UNFI, a primary wholesale natural grocery distributor to Whole Foods, has the largest warehouse capacity of any distributor in the natural products industry with approximately 6.2 million sq. ft. (575,980 sq. m.) of space at 20 distribution centers nationwide. According to tracking by the Conway Data New Plant Database, the company had active new facility projects in 2009 in Providence, R.I.; Lancaster, Texas; and Auburn, Wash.

For its operations in Massachusetts and Connecticut, UNFI has used energy management services firm World Energy Solutions to secure 25 percent of its power needs from green sources. And in March 2010, UNFI announced plans to adopt hydrogen fuel cell technology developed by Air Products to power the 65-vehicle lift truck fleet at its 352,000-sq.-ft. (32,701-sq.-m.) distribution center in Sarasota, Fla. By doing so, it expects carbon emissions will be reduced by approximately 132 metric tons annually, an amount equivalent to the annual emissions of 35 automobiles.

In August 2009, PepsiCo's Frito-Lay Killingly, Conn., manufacturing facility celebrated the inauguration of its co-generation system, which will generate almost 100 percent of the site's electrical requirements.

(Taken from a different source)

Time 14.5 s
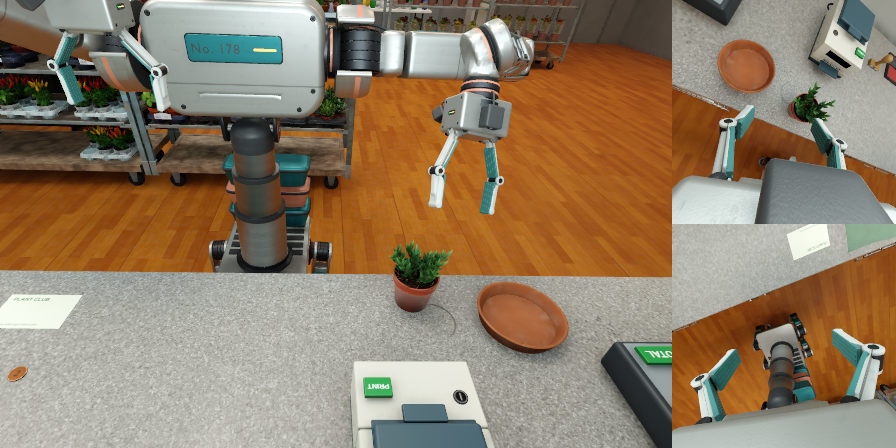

To maximize the system, the facility will utilize the waste heat generated to produce steam to help with the manufacturing of snack products made there. "Today's launch of the Co-Gen system is an example of sustainability and partnership in action," said Leslie Starr Keating, senior vice president, operations, Frito-Lay North America, citing the company's partnership with the State of Connecticut and the Department of Energy.

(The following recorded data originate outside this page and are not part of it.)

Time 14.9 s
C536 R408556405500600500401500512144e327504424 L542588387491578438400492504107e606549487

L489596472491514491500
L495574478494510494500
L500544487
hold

Frito-Lay also is investing $28.5 million in its 131-acre (53-hectare), 550,000-sq.-ft. (51,095-sq.-m.) campus in Beloit, Wis., which will help add up to 24 jobs to a payroll of 500. Frito-Lay announced its introduction into the state's Green Tier program, which recognizes companies that voluntarily commit to heightened environmental performance standards. During the last five years, Beloit's Frito-Lay Green Team has achieved environmental milestones that include a 99-percent landfill-free site; a 27-percent reduction in natural gas emissions; 50-percent less water consumption; and an overall reduction in greenhouse gases by 17 percent, all of which should help the facility achieve LEED certification by this year.


Story in Pictures

With the inauguration of a new co-generation system in August 2009, PepsiCo’s Frito-Lay snack food manufacturing plant in Killingly, Conn., effectively removed itself from the Northeast power grid, just days before the sixth anniversary of the Northeast Blackout.